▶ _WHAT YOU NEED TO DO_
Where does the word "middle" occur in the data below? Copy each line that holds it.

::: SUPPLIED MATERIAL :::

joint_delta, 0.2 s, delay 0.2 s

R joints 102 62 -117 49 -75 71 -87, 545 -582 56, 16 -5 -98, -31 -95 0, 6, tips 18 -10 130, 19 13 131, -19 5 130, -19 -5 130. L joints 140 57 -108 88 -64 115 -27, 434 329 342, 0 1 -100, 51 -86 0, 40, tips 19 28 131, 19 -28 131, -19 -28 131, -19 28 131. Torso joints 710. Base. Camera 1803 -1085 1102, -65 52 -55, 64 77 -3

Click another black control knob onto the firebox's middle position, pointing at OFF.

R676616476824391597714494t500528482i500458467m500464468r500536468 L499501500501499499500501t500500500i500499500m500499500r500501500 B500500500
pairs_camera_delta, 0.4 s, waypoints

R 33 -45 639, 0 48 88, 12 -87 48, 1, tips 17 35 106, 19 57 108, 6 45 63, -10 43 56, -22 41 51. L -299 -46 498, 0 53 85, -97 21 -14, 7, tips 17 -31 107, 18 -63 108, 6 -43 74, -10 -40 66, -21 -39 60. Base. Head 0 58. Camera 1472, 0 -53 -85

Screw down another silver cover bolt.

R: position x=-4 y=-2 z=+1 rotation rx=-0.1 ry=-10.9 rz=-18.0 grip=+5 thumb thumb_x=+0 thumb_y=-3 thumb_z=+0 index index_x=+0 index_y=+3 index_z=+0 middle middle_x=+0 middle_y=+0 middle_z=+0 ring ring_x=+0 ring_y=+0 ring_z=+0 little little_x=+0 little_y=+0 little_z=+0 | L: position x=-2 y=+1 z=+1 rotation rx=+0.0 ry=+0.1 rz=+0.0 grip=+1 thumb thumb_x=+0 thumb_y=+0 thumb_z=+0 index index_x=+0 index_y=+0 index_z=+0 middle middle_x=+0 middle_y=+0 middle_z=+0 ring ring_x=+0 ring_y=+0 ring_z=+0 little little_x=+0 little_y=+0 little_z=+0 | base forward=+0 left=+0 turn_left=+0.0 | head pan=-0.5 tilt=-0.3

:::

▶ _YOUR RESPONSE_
Click another black control knob onto the firebox's middle position, pointing at OFF.
R: position x=-4 y=-2 z=+1 rotation rx=-0.1 ry=-10.9 rz=-18.0 grip=+5 thumb thumb_x=+0 thumb_y=-3 thumb_z=+0 index index_x=+0 index_y=+3 index_z=+0 middle middle_x=+0 middle_y=+0 middle_z=+0 ring ring_x=+0 ring_y=+0 ring_z=+0 little little_x=+0 little_y=+0 little_z=+0 | L: position x=-2 y=+1 z=+1 rotation rx=+0.0 ry=+0.1 rz=+0.0 grip=+1 thumb thumb_x=+0 thumb_y=+0 thumb_z=+0 index index_x=+0 index_y=+0 index_z=+0 middle middle_x=+0 middle_y=+0 middle_z=+0 ring ring_x=+0 ring_y=+0 ring_z=+0 little little_x=+0 little_y=+0 little_z=+0 | base forward=+0 left=+0 turn_left=+0.0 | head pan=-0.5 tilt=-0.3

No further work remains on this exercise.